Cormorants are colony breeders, building several nests in a single tree

Cormorants are not charismatic birds.  Though they’re precision fishers who dive for their prey like sleek, black jet fighters, they nest in trees and foul the ground beneath them with excrement and urine.  Cormorants are also apt to regurgitate when startled.  And over time, the sheer volume of cormorant guano on a Lake Erie Island rookery will alter the make-up of the soil, making it so acid that trees and other vegetation die.

Cormorant populations – once nearing extinction because of DDT – are now so prolific in the Great Lakes that they can kill ecosystems that many natural resource and park managers have vowed to protect.

That’s why officials on both sides of the US-Canadian border have been culling the animals in recent years.

Since 2006, U.S. Fish and Wildlife and ODNR biologists have employed sharpshooters to kill hundreds of nesting pairs of cormorants on West Sister Island and two other islands in western Lake Erie.  And this year, Parks Canada has launched its second year of cormorant culls on uninhabited Middle Island, just south of Pelee, a popular summer tourist destination.  Middle Island was acquired by Ontario about ten years ago to extend what in Canada is a rare Carolinian ecosystem of deciduous plants, including the Kentucky coffee bean tree.  Park officials are mandated to protect that ecosystem, but not the birds that have taken over the island.

Stepping foot on an island where cormorants have taken over is an eerie experience.  As you approach, hundreds of the birds – male and female – who guard the nests fly up and wheel around the sky.

Cormorants wheel in agitation as our Lake Erie research boat nears their rookery on East Sister Island.

The smell of the guano hits you 20 yards offshore.

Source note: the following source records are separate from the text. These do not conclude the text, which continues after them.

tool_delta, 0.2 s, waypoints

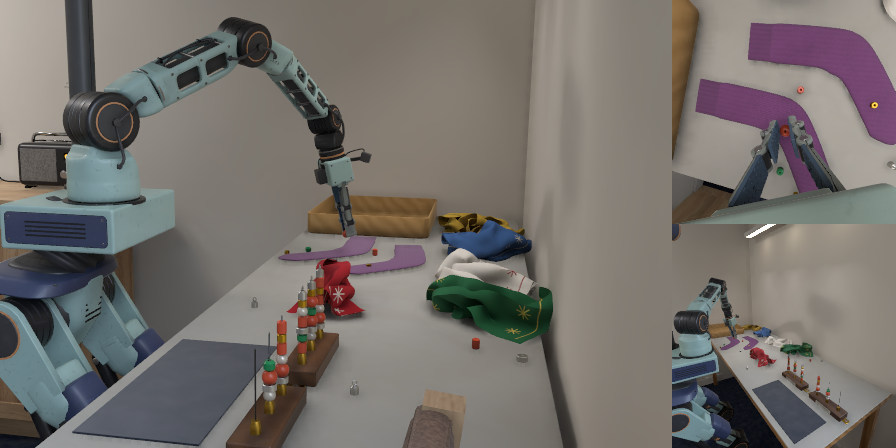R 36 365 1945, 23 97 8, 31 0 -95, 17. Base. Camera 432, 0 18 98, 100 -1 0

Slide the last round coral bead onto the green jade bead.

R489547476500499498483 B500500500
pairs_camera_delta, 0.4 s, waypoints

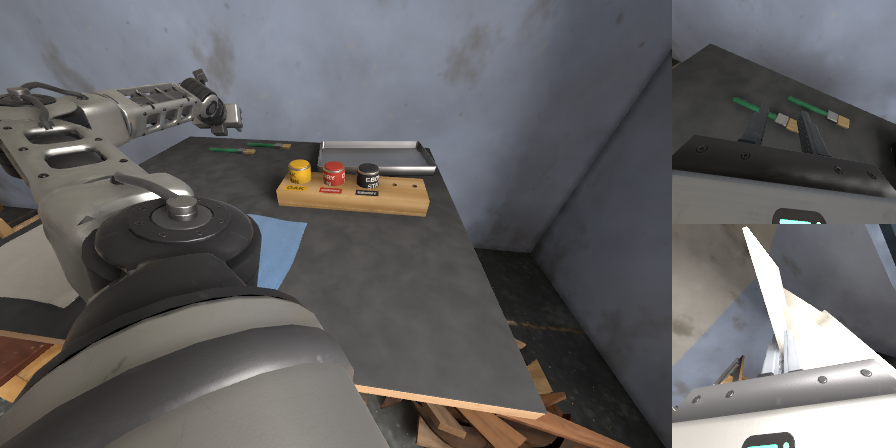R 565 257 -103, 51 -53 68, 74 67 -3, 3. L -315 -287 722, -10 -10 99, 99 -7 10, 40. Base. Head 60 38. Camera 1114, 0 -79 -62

In early May, the remaining forest canopy is not fully leafed out.  Goose-necked black cormorants peer down from their nests in the crooks of trees sixty feet above you and utter sounds like a person vomiting. The forest floor is spongy with their droppings and downed tree limbs – cormorants are ungainly fliers who knock off branches when they land.  Guano covers tree trunks and the few ground plants that survive.

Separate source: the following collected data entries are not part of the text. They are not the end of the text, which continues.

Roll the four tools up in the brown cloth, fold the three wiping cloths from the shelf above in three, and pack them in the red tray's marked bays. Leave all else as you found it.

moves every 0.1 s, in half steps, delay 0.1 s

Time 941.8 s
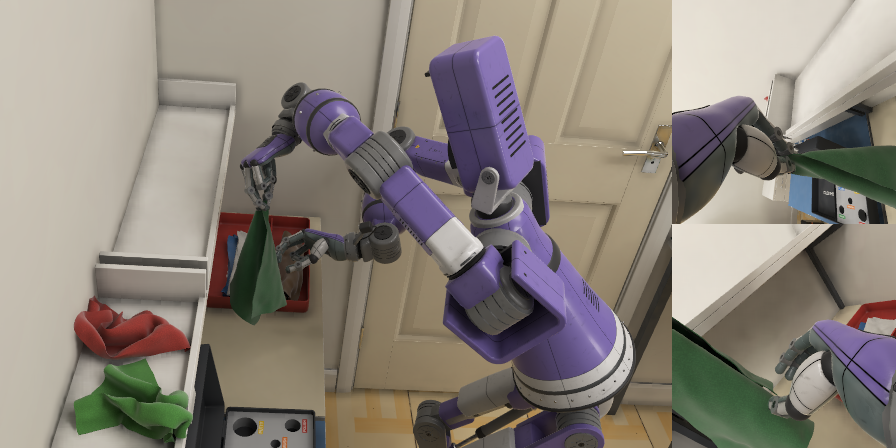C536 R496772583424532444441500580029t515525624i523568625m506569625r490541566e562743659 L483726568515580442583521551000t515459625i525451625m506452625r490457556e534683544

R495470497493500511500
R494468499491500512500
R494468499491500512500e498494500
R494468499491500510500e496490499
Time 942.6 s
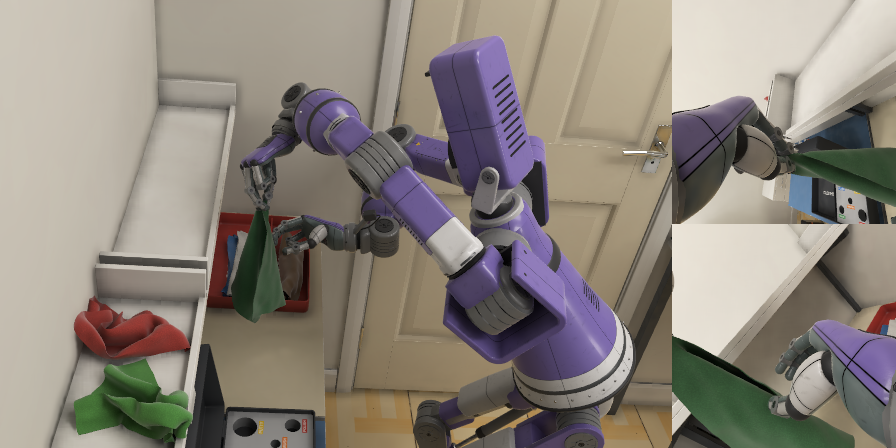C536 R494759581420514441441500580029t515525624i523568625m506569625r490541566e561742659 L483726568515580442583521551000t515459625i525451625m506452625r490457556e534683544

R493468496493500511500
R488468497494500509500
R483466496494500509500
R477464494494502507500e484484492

This is not a place for humans.  Yet small purple flowers appear in the gloom and a few other bird species – Great Blue herons and terns and gulls – manage to co-exist.
Some wildlife biologists and cormorant advocates will tell you that what natural resource and park managers call an over-abundance of cormorants is normal.  They point out that in the Great Lakes, cormorant rookeries have taken over less than one percent of the 30,000 islands that dot the lakes.  They’ll also tell you that humans have never let cormorant populations reach a natural balance before deciding to reduce their numbers.   The controversy over culling cormorants is an international one that is unlikely to be resolved.